= The World Congress of the Nations of Georgia =

The World Congress of the Nations of Georgia — public association of Georgians, living in Georgia and abroad; established in March 2009.

==Leadership and structure==
Headquarters located in Vienna, Austria. Russian branch based in St. Petersburg.

President Alexander Ebralidze — Russian businessman, general director of JSC "Taleon".

Vice-president Badri Meladze — director deputy on security in state unitary enterprise "Stolichnye apteki", Moscow.

Vice-president Vladimir Khomeriki — council of the President of the Innovation and Investment State Academy of Russia.

Director of the Russian branch — Alexander Kinteraya.

==Fields of activity==
- The official statement of the Congress outlines the goal of leading Georgia out of critical situation into the path of stable democratic development, creation of united, neutral, thriving and free democratic Georgia.
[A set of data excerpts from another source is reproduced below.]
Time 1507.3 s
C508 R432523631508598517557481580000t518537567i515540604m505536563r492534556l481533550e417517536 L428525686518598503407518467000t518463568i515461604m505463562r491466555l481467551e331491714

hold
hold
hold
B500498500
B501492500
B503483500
There was proposed a motion of a voluntary resignation of Mikheil Saakashvili from the post of President of Georgia.
- The online conference Regnum outlined plans to open Georgian branch of the Congress in Tbilisi, create own newspaper, radio station and a TV channel.
- 14 May 2009 at the World Conference of the Peoples of Georgia in Sochi Alexander Ebralidze, the president of the Congress, declared his will to enter the race for President of Georgia.